A glance at both of the Stevensons’ biographies will illustrate that whereas Robert Louis wrote a large number of stories, and, most importantly, novels, Fanny wrote only a handful of short stories. This meant that we had to adjust Robert Louis’ true corpus so it contained a final word count that wouldn’t exceed Fanny’s too dramatically.
Once the parameters for the corpora are defined, the next step is finding the text to fill it.
- Locating Texts
If you are lucky enough to be working with texts with elapsed copyrights, as was our case, finding texts will be easier (which is not to say that it will be easy). Fanny is a relatively obscure author, and any critical and popular attention she has attracted is dwarfed by that paid to her husband. However, we still were able to locate the majority of both Fanny and Robert Louis’ works in open access archives, including UFDC, Hathitrust Digital Library, and The Internet Archive.
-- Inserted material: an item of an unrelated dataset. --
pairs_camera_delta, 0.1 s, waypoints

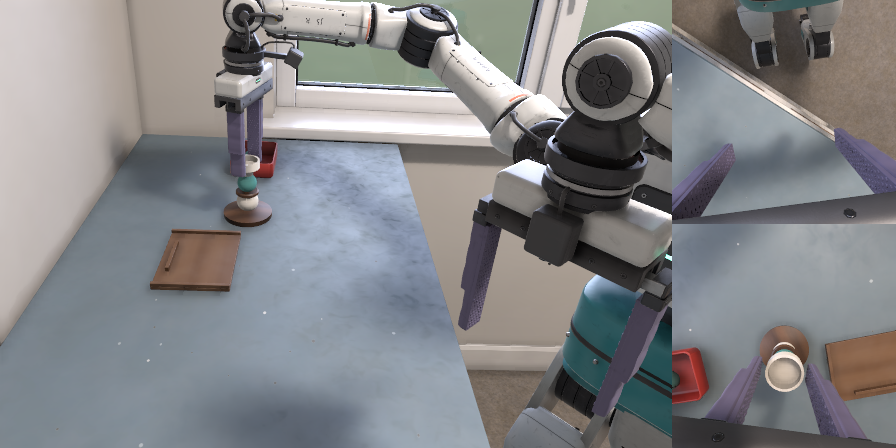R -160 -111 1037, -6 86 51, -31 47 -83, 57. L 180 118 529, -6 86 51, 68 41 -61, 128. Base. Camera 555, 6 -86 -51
Most open access sites will allow you to download a PDF version of their documents. But given that the stylometric analyses is run on plain text documents, acquiring PDFs is only one part of this process. From PDFs, content will need to be transcribed manually or by Optical Character Recognition software like ABBYY, which generally are not offered free of charge.
Another option is to try to acquire the plain text versions of texts directly. This is not a feature available in all archives, but The Internet Archive, for example, has among its many downloading preferences a “Full Text” option. The problem with using the “Full Text” options is that its texts will be almost always be full of mistakes and formatting issues from the digitizing process.
In short, none of these methods are ideal nor problem-free. It is unlikely all required texts will be located in a single archive, meaning plain text versions will not be downloaded in a single way. To analyze The Dynamiter, we used a combination of all of these methods to curate our final corpora, and believe most scholars compiling digital corpora will need to do the same.
Scholars should prepare to devote a significant portion of time to converting PDFs and plain text files into those suitable for analysis — a tedious yet crucial task. Teamwork and clear communication are essential to cleaning texts as quickly, accurately, and consistently as possible.
In order to clean texts for analysis, a physical version of any text (or a PDF image) should be compared side-by-side with the plain text document. Discrepancies, spelling mistakes, missing text, and strange characters are quite common and should be caught at this stage. Especially for teams running different operating systems, we recommend Notepad++ for Windows and TextWrangler for Mac.